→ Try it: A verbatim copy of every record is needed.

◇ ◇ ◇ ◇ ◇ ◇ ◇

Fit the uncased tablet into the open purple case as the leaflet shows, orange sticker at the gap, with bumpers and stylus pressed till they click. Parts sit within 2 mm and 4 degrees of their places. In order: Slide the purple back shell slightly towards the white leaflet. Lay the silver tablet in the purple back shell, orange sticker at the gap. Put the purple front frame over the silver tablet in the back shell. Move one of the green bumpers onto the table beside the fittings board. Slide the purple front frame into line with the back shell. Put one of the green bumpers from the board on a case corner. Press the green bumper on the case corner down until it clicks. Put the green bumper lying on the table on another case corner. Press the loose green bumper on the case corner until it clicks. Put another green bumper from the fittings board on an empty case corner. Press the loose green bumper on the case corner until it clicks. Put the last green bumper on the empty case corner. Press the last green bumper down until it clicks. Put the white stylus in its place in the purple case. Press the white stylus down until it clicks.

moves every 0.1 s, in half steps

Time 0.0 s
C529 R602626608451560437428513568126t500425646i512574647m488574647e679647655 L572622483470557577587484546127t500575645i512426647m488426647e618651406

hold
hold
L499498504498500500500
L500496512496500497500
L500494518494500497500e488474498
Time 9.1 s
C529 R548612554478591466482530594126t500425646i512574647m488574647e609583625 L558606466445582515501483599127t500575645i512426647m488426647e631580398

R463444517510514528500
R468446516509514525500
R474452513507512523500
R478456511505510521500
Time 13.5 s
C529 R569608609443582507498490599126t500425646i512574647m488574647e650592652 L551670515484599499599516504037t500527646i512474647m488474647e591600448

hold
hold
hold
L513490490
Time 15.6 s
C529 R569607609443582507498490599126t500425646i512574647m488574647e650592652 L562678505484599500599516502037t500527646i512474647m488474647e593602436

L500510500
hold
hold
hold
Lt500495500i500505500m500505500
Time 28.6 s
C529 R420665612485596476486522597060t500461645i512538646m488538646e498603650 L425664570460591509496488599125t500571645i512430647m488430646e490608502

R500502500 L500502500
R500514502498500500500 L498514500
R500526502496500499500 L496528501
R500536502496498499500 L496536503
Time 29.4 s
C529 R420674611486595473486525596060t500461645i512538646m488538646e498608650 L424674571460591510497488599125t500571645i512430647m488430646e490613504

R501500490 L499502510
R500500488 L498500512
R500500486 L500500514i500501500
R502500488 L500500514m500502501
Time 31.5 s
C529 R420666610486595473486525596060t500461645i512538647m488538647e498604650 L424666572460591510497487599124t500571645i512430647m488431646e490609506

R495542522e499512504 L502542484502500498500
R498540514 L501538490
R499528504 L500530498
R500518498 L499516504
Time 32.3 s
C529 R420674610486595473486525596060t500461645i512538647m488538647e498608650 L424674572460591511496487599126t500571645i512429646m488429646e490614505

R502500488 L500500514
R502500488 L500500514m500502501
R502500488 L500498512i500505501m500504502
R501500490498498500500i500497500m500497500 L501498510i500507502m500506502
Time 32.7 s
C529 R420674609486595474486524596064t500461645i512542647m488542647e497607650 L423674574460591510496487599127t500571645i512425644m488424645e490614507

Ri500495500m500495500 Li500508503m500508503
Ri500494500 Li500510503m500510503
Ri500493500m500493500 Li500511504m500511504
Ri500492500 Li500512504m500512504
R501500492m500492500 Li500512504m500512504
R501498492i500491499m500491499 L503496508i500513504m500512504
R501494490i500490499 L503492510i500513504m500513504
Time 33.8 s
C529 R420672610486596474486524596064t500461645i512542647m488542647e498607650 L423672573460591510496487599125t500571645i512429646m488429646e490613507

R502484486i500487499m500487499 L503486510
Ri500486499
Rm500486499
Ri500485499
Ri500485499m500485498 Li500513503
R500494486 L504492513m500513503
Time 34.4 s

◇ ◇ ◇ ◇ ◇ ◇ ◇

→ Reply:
Fit the uncased tablet into the open purple case as the leaflet shows, orange sticker at the gap, with bumpers and stylus pressed till they click. Parts sit within 2 mm and 4 degrees of their places. In order: Slide the purple back shell slightly towards the white leaflet. Lay the silver tablet in the purple back shell, orange sticker at the gap. Put the purple front frame over the silver tablet in the back shell. Move one of the green bumpers onto the table beside the fittings board. Slide the purple front frame into line with the back shell. Put one of the green bumpers from the board on a case corner. Press the green bumper on the case corner down until it clicks. Put the green bumper lying on the table on another case corner. Press the loose green bumper on the case corner until it clicks. Put another green bumper from the fittings board on an empty case corner. Press the loose green bumper on the case corner until it clicks. Put the last green bumper on the empty case corner. Press the last green bumper down until it clicks. Put the white stylus in its place in the purple case. Press the white stylus down until it clicks.

moves every 0.1 s, in half steps

Time 0.0 s
C529 R602626608451560437428513568126t500425646i512574647m488574647e679647655 L572622483470557577587484546127t500575645i512426647m488426647e618651406

hold
hold
L499498504498500500500
L500496512496500497500
L500494518494500497500e488474498
Time 9.1 s
C529 R548612554478591466482530594126t500425646i512574647m488574647e609583625 L558606466445582515501483599127t500575645i512426647m488426647e631580398

R463444517510514528500
R468446516509514525500
R474452513507512523500
R478456511505510521500
Time 13.5 s
C529 R569608609443582507498490599126t500425646i512574647m488574647e650592652 L551670515484599499599516504037t500527646i512474647m488474647e591600448

hold
hold
hold
L513490490
Time 15.6 s
C529 R569607609443582507498490599126t500425646i512574647m488574647e650592652 L562678505484599500599516502037t500527646i512474647m488474647e593602436

L500510500
hold
hold
hold
Lt500495500i500505500m500505500
Time 28.6 s
C529 R420665612485596476486522597060t500461645i512538646m488538646e498603650 L425664570460591509496488599125t500571645i512430647m488430646e490608502

R500502500 L500502500
R500514502498500500500 L498514500
R500526502496500499500 L496528501
R500536502496498499500 L496536503
Time 29.4 s
C529 R420674611486595473486525596060t500461645i512538646m488538646e498608650 L424674571460591510497488599125t500571645i512430647m488430646e490613504

R501500490 L499502510
R500500488 L498500512
R500500486 L500500514i500501500
R502500488 L500500514m500502501
Time 31.5 s
C529 R420666610486595473486525596060t500461645i512538647m488538647e498604650 L424666572460591510497487599124t500571645i512430647m488431646e490609506

R495542522e499512504 L502542484502500498500
R498540514 L501538490
R499528504 L500530498
R500518498 L499516504
Time 32.3 s
C529 R420674610486595473486525596060t500461645i512538647m488538647e498608650 L424674572460591511496487599126t500571645i512429646m488429646e490614505

R502500488 L500500514
R502500488 L500500514m500502501
R502500488 L500498512i500505501m500504502
R501500490498498500500i500497500m500497500 L501498510i500507502m500506502
Time 32.7 s
C529 R420674609486595474486524596064t500461645i512542647m488542647e497607650 L423674574460591510496487599127t500571645i512425644m488424645e490614507

Ri500495500m500495500 Li500508503m500508503
Ri500494500 Li500510503m500510503
Ri500493500m500493500 Li500511504m500511504
Ri500492500 Li500512504m500512504
R501500492m500492500 Li500512504m500512504
R501498492i500491499m500491499 L503496508i500513504m500512504
R501494490i500490499 L503492510i500513504m500513504
Time 33.8 s
C529 R420672610486596474486524596064t500461645i512542647m488542647e498607650 L423672573460591510496487599125t500571645i512429646m488429646e490613507

R502484486i500487499m500487499 L503486510
Ri500486499
Rm500486499
Ri500485499
Ri500485499m500485498 Li500513503
R500494486 L504492513m500513503
Time 34.4 s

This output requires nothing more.